The National Trust has defended its decision to include the references to creationist theory at a new state-of-the-art visitors centre at the Giant's Causeway in Northern Ireland. Speaking on BBC Radio Ulster Graham Thompson, Causeway project director said: "Over the past five or six years we have had a thorough appraisal at what should be contained in the Causeway visitors centre, we have a huge range of exhibits, audio tours, films and how the Causeway itself links into history. "Central to everything is how the Causeway was formed and the National Trust position is that we believe and accept the mainstream scientific idea that the Causeway was formed by volcanic eruption 60 million years ago. "In the scientific and formation elements we base everything on fact.

"It's a fact that in the late 17th and early 18th century, there was a series of debates about how the Causeway was formed, and it's a fact that today there are still debates about the formation of the Causeway. "The exhibit is about that debate, as opposed to how the Causeway was formed. "We have a respectful position which allows people to have debate."

Northern Ireland evangelical umbrella group, the Caleb Foundation, welcomed the inclusion of the exhibit. In a statement, its chairman, Wallace Thompson, said: "We have worked closely with the National Trust over many months with a view to ensuring that the new Causeway visitor centre includes an acknowledgement both of the legitimacy of the creationist position on the origins of the unique Causeway stones and of the ongoing debate around this. "We are

pleased that the National Trust worked positively with us and that this has now been included at the new visitor centre". He added: "We fully accept the Trust's commitment to its position on how the Causeway was formed, but this new centre both respects and acknowledges an alternative viewpoint and the continuing debate, and that means it will be a welcoming and enriching experience for all who visit». (BBC News, 5 juillet 2012).

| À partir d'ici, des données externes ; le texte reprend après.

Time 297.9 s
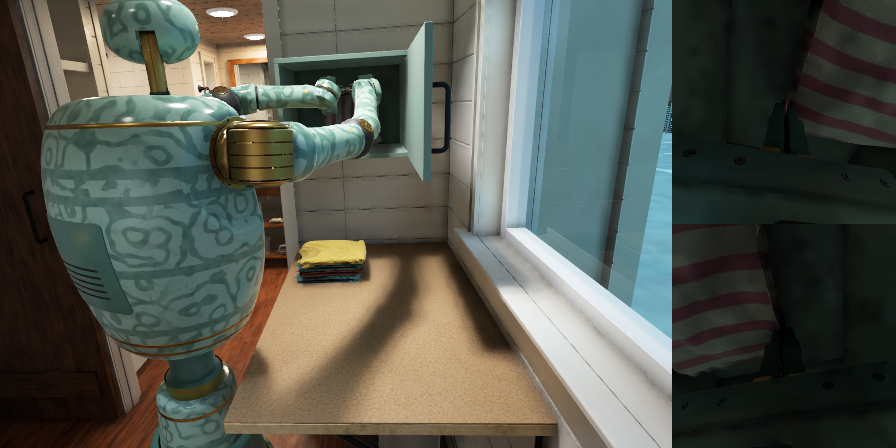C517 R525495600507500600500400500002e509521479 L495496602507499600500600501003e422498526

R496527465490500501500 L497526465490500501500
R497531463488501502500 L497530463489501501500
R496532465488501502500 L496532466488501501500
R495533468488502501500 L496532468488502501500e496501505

Puis, dans un second temps, les textes proposés dans l’interprétation ont été revus pour éviter les malentendus :

A new piece of audio, approximately 20 seconds long, now replaces the previous recording. Graham Thompson, project director for the Giant's Causeway, said the change would clear up "any misunderstanding there may have been". According to myth the Giant's Causeway was built by giant Fionn McCool. He said: "The National Trust only endorses the scientific explanation of the origins of the stones, yet recognises that others have alternative beliefs. "The National Trust is content that this review is complete." Previously the audio which accompanied the exhibit said that questions had been raised about the formation of the rocks. "Young Earth Creationists believe that the earth was created some 6000 years ago," it said. "This is based on a specific interprÉtation of the bible and, in particular, the account of creation in the book of Genesis," it said. "Some people around the world, and specifically here in Northern Ireland, share this perspective." The new audio now says there is a "clear understanding among scientists that the heat of the earth was the driving force behind the formation of the Giant's Causeway". It adds that the earth is "far older than had previously been thought". "All the scientific evidence points to a volcanic origin for the columns of the Giant's Causeway, around 60m years ago. "However, not everyone agrees with the scientific view. There are some people who believe - often for religious reasons - that the earth was formed more recently: thousands of years ago rather than billions." According to myth, the Giant's Causeway was built by giant Finn McCool (BBC News, 3 octobre 2012).